Todoke is an iOS app for iPhone and iPad that gives you one inbox for GitHub issues across every repository you connect. Sign in with GitHub, triage issues, reply to comments, and create new ones — all from your phone.

Is this official GitHub software?

No. Todoke is an independent, third-party client built by David Collado Sela. It is not affiliated with, endorsed by, or sponsored by GitHub, Inc.

What can Todoke access?

Only issues, and only in the repositories you explicitly grant when you install the Todoke GitHub App — scoped to the Issues permission, plus GitHub's mandatory read-only Metadata permission (repo names and labels, never code). It can't touch any repo you haven't approved.

Is my data safe?

Your GitHub access token is stored only in your device's iOS Keychain and is only ever sent to GitHub. Todoke has no analytics, no ads, and no trackers.

Sign-in requires a brief code-for-token exchange, handled by a small Cloudflare Worker we operate. That Worker stores nothing — no database, no logs, no user records — it just passes the token through to your device.

How do I connect repos or organizations?

When you sign in, Todoke walks you through installing its GitHub App. You'll choose specific repositories, or all repositories, for your personal account. For an organization, an org owner needs to install the GitHub App on the org and approve which repos it can see — see Support for the full walkthrough.

How do I remove access?

Sign out inside Todoke to delete the token from your device's Keychain, then revoke access on GitHub itself, independent of the app:

github.com/settings/apps/authorizations revokes your personal authorization. github.com/settings/installations lets you manage or uninstall the Todoke GitHub App from specific repos or orgs.

Why a GitHub App instead of a personal access token?

A GitHub App lets you scope access per repository (or per org) and revoke it in one place, instead of a token that typically grants broader account-wide permissions. It also means Todoke never touches your GitHub password, and access shows up clearly under github.com/settings/installations rather than as a loose token you have to remember to rotate.

Do pull requests show up in my issues list?

No. GitHub's API technically returns pull requests alongside issues, but Todoke filters them out client-side — your inbox is issues only.

Does Todoke support GitHub Enterprise or self-hosted GitHub?

Not currently. Todoke talks to api.github.com only — GitHub Enterprise Server and other self-hosted instances aren't supported yet.

Does Todoke send push notifications, or work offline?

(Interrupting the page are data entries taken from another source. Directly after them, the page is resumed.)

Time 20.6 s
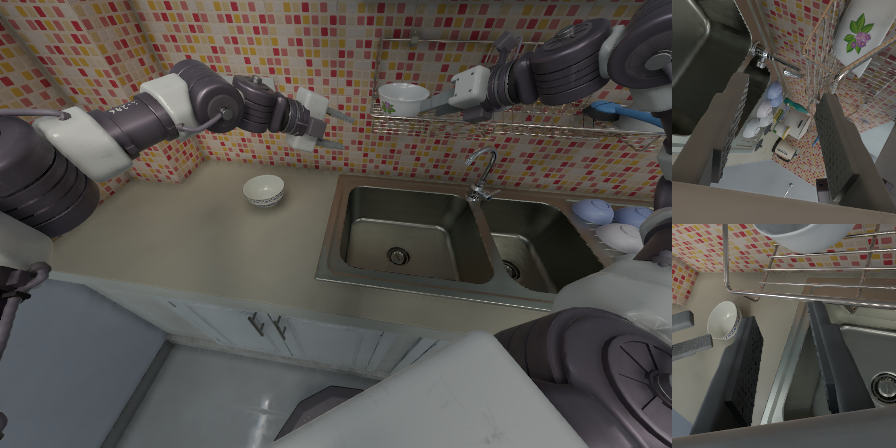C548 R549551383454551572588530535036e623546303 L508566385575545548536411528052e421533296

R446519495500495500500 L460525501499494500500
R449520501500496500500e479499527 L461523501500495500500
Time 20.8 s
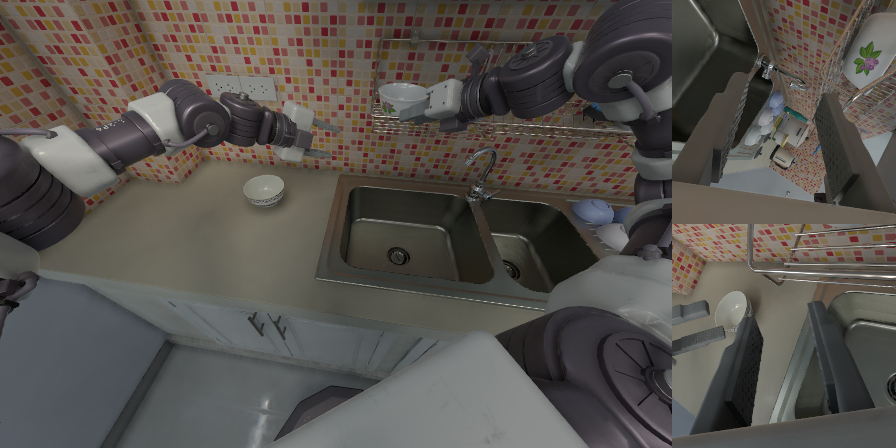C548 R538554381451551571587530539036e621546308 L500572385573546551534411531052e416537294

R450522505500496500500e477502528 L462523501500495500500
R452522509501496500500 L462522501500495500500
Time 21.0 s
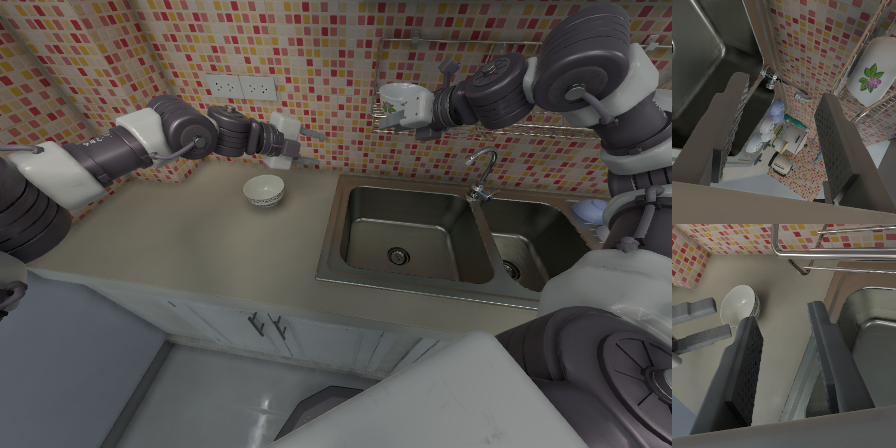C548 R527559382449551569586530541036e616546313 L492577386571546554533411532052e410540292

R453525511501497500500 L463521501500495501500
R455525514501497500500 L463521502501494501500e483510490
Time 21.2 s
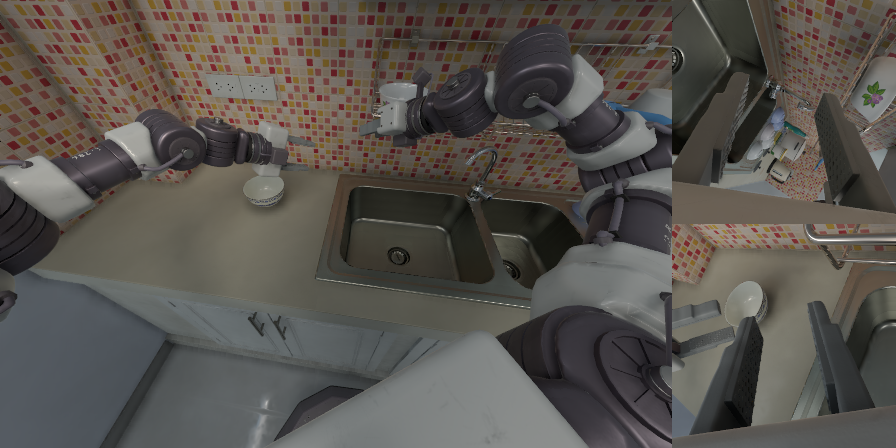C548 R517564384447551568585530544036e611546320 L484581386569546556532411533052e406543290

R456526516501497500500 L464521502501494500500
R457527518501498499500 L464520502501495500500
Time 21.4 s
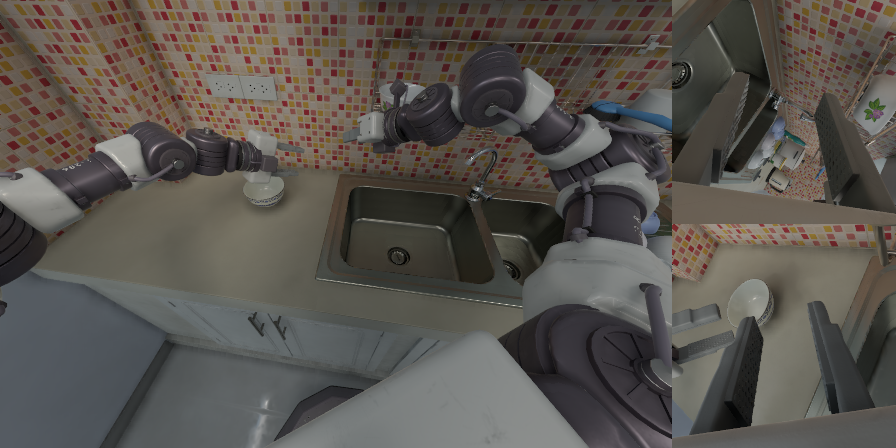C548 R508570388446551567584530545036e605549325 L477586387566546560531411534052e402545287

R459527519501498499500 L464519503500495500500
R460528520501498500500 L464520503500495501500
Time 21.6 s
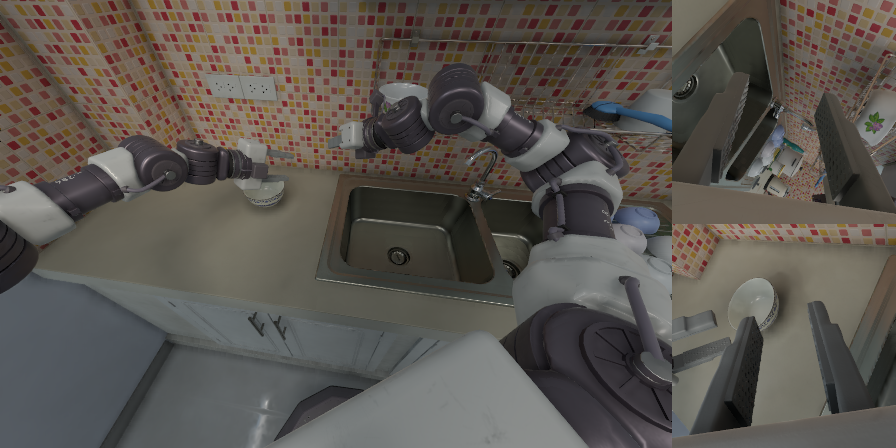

Not yet on either front. Todoke needs an internet connection and currently has no push notifications or offline caching — every screen reflects a live call to GitHub's API.

Is Todoke open source?

The app itself is closed source. The privacy story doesn't depend on trusting that, though — see Privacy Policy for exactly what the sign-in Worker does and doesn't touch, and you can inspect the GitHub App's requested permissions directly at github.com/apps/todoke-issues before installing.

Does it work on iPad?

Yes. Todoke is a universal app built for both iPhone and iPad on iOS 26.

How much does it cost?

Todoke is free.

How do I report a bug?

Head to the Support page — you can email us directly or file an issue.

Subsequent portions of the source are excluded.